Prosecutors charged Carlile with manslaughter. A jury in November was unable to reach a verdict. A mistrial was declared and prosecutors declined to retry the case.

Carlile was fired for committing a negligent act, endangering himself or others, not promoting a positive image as a police officer, and for conduct unbecoming of a police officer, records show. The firing was announced in May, and the appeal filed in the following weeks.

The Herald on Tuesday obtained a copy of the 31-page arbitration ruling through a public records request.

In the proceedings, city officials called the shooting a “deadly breach of judgment,” wrote the arbitrator, Timothy Williams, whose website lists three offices on the West Coast, including Seattle.

The union argued that Carlile was off-duty when the shooting occurred, and the incident involved his personal vehicle and his personal gun, not a department-issued firearm, according to the ruling.

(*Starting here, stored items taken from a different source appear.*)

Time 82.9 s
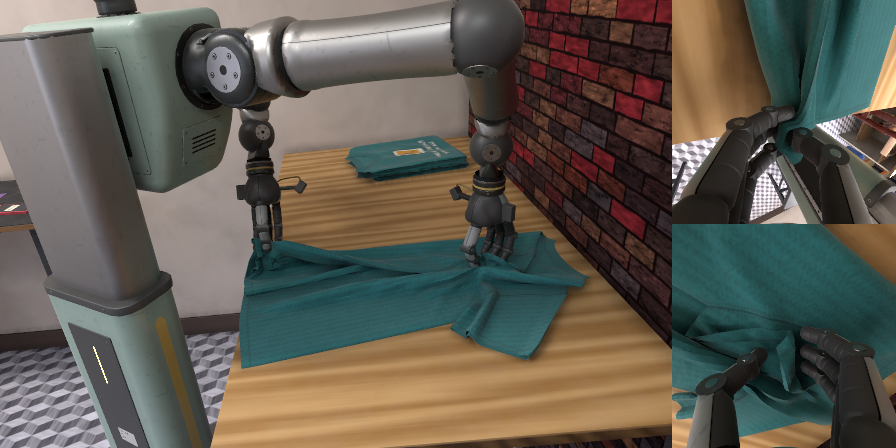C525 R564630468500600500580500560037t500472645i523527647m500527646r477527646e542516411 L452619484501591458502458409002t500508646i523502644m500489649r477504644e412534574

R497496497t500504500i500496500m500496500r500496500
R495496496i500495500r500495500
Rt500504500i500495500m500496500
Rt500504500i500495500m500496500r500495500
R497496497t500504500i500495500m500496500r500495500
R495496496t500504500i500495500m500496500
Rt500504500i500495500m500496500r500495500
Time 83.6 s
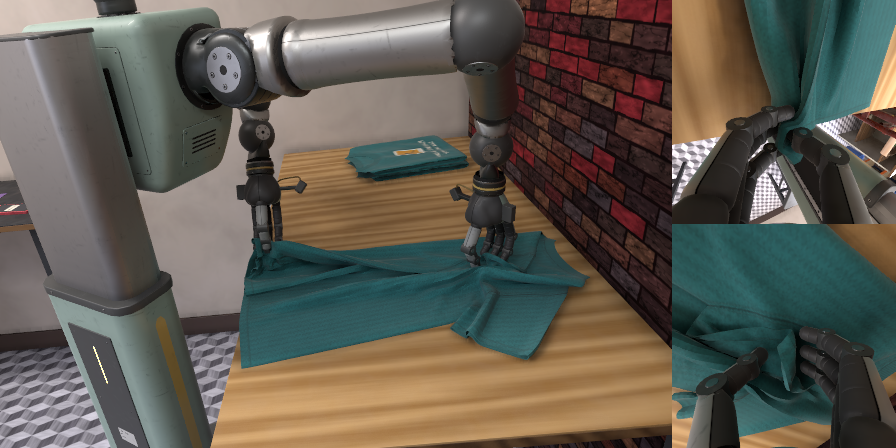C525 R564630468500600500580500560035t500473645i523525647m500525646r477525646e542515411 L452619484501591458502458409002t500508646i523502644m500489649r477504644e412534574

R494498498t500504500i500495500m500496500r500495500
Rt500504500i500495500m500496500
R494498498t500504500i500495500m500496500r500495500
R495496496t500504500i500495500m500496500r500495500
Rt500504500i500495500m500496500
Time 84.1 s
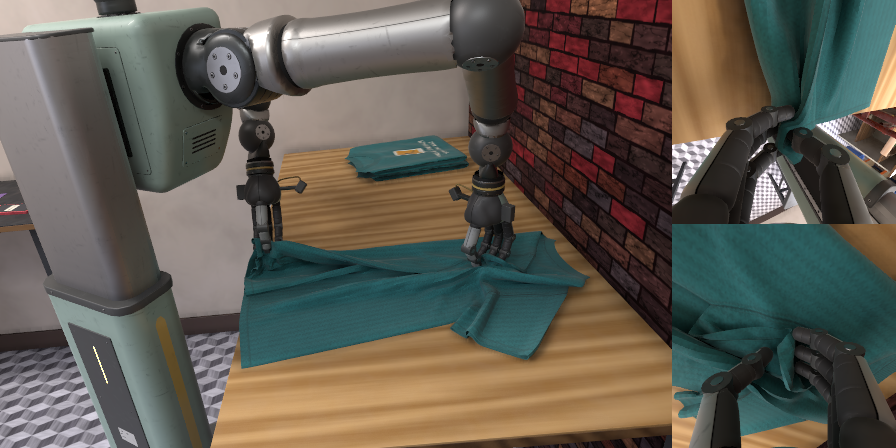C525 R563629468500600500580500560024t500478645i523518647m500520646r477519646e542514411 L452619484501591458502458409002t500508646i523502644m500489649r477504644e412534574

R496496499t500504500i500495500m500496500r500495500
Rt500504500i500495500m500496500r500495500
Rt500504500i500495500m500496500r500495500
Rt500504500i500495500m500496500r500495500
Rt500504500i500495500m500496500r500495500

The union also argued that Carlile’s return would not make anyone uncomfortable or unwilling to work with him, and that the incident did not harm the police department’s reputation. One Marysville police lieutenant testified that, “Derek is the kind of officer that represents us well and would represent the city well in the future.”

Harming the police department’s reputation can be legal grounds for termination. In his analysis, Williams wrote that firing Carlile violated the labor contract, which requires prior warnings for bad behavior under most circumstances, particularly for off-duty conduct.

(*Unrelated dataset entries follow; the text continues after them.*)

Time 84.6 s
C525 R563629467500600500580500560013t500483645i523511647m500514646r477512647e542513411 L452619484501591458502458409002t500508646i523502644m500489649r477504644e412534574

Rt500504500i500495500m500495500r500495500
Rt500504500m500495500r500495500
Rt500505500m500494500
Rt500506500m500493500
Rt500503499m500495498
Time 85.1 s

However, Williams also noted that Carlile’s unsafe behavior regarding firearms was a clear and negative reflection on his work as a police officer.

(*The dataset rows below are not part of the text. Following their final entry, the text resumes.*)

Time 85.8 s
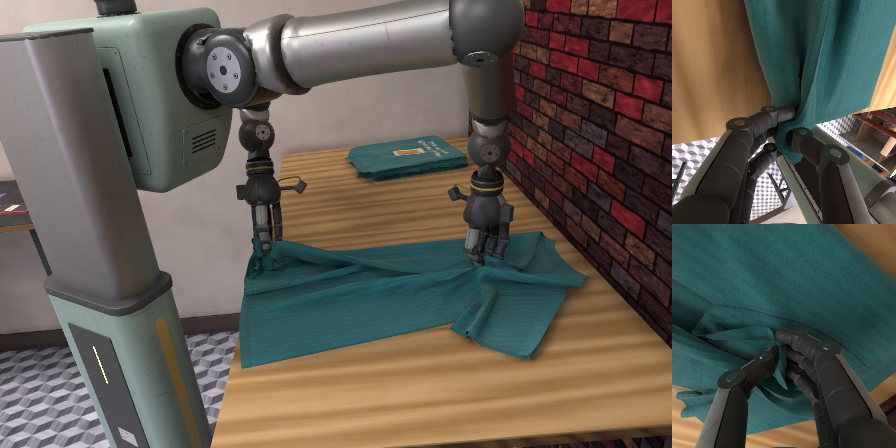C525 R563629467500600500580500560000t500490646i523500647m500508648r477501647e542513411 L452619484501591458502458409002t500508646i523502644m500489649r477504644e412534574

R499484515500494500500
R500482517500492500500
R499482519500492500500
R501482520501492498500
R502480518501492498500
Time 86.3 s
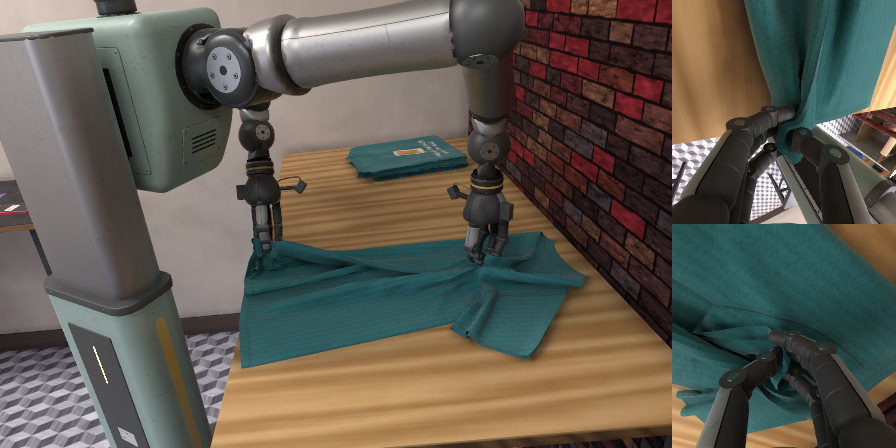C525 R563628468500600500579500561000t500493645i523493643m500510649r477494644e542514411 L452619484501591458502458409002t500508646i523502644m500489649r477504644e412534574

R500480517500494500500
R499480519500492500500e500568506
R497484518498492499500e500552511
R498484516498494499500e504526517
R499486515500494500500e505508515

“No question about it, (Carlile’s) actions gave the city the proverbial black eye,” he wrote.

Carlile deserved substantial discipline but not losing his job, Williams wrote. Before the shooting, Carlile had an “exemplary performance record.”

In the labor proceedings, Carlile reportedly testified that he wants to return to the police department, “with all my heart.”

Before his firing, the city offered Carlile a job as a code enforcement officer, a position that doesn’t involve police powers or carrying a firearm. He declined. He’d been with the police department since April 2009.

The Marysville Police Officers Association declined to comment on the ruling on Tuesday.

Under labor contracts and state laws, police unions have an obligation to represent officers who are fired and wish to be reinstated. In recent years, cities in Snohomish County and the rest of the state have grown wary of cases where officers take their case before arbitrators. Under labor contracts, arbitrators have authority to reinstate officers and order back pay.

That’s happened at least twice since 2008, once in Monroe and once in Mountlake Terrace.

In addition, there was a ruling last year where an arbitrator ordered the state Department of Corrections to reverse the firings of three Monroe Correctional Complex officers after they were accused of misconduct, dishonesty and dereliction of duty in the days surrounding the 2011 murder of officer Jayme Biendl.

In some local cities, police administrators privately say they’ve opted at times to assign lesser degrees of discipline to officers in hopes of warding off legal challenges by labor groups.

In Lake Stevens, the city signed a “last-chance” agreement with an officer in exchange for a dropped grievance. That officer later was fired, after at least seven internal investigations.

State police experts this year are seeking legislation that would change how arbitrators can be involved in misconduct firings.

Last year, Marysville Police Chief Rick Smith wrote in a memo that the Carlile shooting was an “aberration” for the officer.

Carlile normally handled guns safely and he made a “singular mistake” with tragic consequences, the report said.

“While the investigator and the facts may make clear that this incident was an ‘aberration,’ the public expects law enforcement officers to understand and practice responsible firearms ownership. Which in this case, it means securing a firearm so that horrible accidents simply cannot occur,” the chief wrote.